今回は、コロナウイルスの感染拡大に伴い、世界中で旅客便が激減しているにも関わらず、未だに運航している国際線フライトはどのような路線かという話題です。
航空業界の生き残りをかけた取り組みと、未だに運航中の国際線路線について
以前当ブログの記事で、旅客機を用いた貨物輸送や、増加する貨物輸送についてご紹介しました。
下記のSam Chuiさんによる動画では、旅客機のPAX用シートに医療物資等の貨物を搭載している様子が紹介されています。貨物輸送で収益を少しでも確保し、航空各社が生き残りをかけた取り組みをしている様子が伝わってきます。また、この状況下でも未だに運航されている国際線フライトとして、カタール航空が紹介されています。
Sam Chui, Aviation’s Fight For Survival
カタール航空は、3月下旬の7日間にヨーロッパ方面(イギリス、ドイツ、フランス)に向かうフライトで、100,000人を輸送したとのことです。これは、祖国へ帰国しようとする旅客流動のようです。同航空は現在も、世界中の多くの主要空港への運航を継続しています。
カタール航空が現在も運航中の路線
https://www.qatarairways.com/en/travel-alerts/COVID-19-update.html
カタール航空 COVID-19 (Coronavirus) Updateより
カタール航空の上記サイトで確認できるのは、ヨーロッパ方面ではLHR(ロンドン)、FRA(フランクフルト)、CDG(パリ)といった主要空港、アジアではHKG(香港)、SIN(シンガポール)、MNL(マニラ)といった空港です。

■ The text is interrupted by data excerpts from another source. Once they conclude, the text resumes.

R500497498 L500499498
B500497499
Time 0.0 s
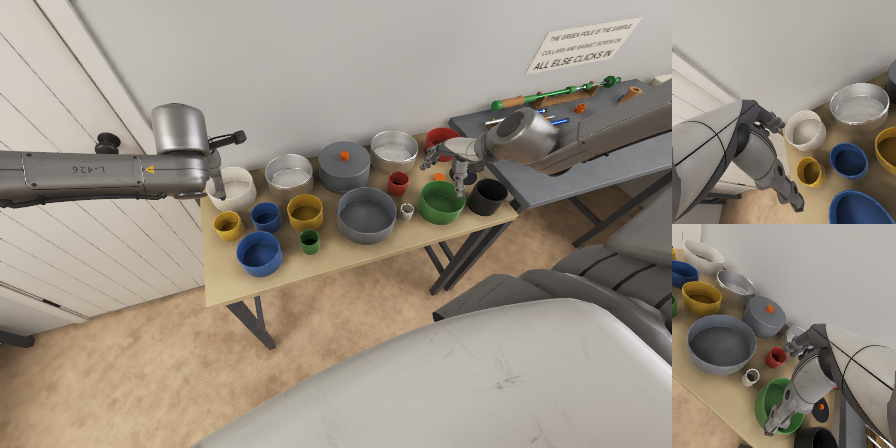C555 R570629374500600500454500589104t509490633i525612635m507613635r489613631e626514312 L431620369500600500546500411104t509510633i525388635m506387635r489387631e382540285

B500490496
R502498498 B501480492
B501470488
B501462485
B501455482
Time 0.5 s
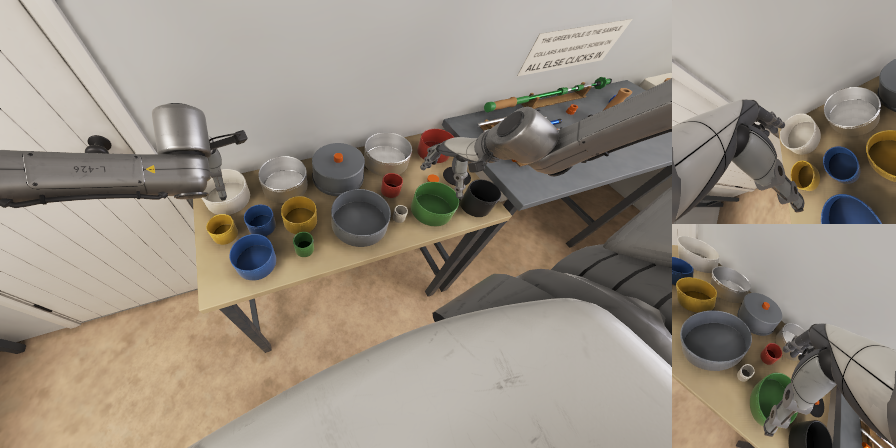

カタール航空がハブ空港として利用している、DOH(ドーハ)は既に外国人の入国は禁止されています。しかし、トランジットのみの利用は可能ですので、日本からDOH経由でヨーロッパ方面に向かうことも可能です。
コロナウイルス感染者が非常に増えている、イランのIKA(テヘラン)への運航も継続しているのは驚きです(※2020年4月6日現在)。

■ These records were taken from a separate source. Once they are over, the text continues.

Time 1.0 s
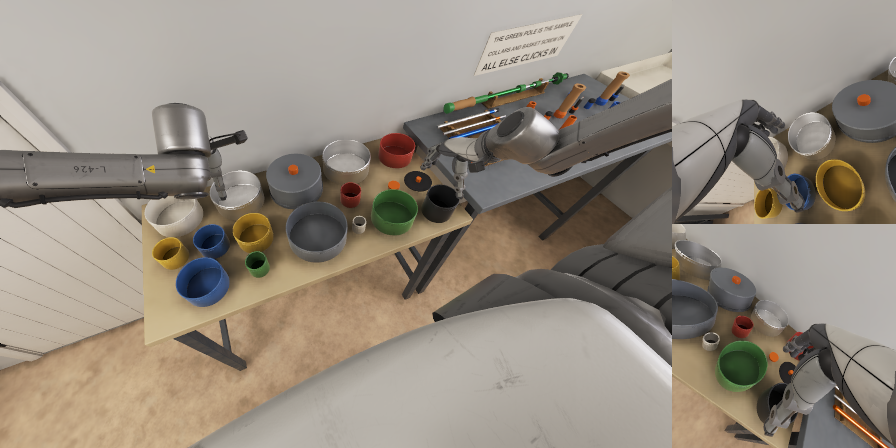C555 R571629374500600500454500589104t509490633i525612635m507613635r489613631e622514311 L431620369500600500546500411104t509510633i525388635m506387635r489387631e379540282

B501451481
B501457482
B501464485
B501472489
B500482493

日本の空港では、HND便は運休となりましたが、NRTへの運航は継続しています。
しかしこの記事を執筆している2020年4月6日現在、居住している国から、祖国への移動の流動という需要は、そろそろ途絶えてしまうのではないかと、私は思っています。
海外に居住し、帰国せずに現在も留まっている方々は、その国に配偶者のいる方など、残留を決めている方がほとんどではないでしょうか。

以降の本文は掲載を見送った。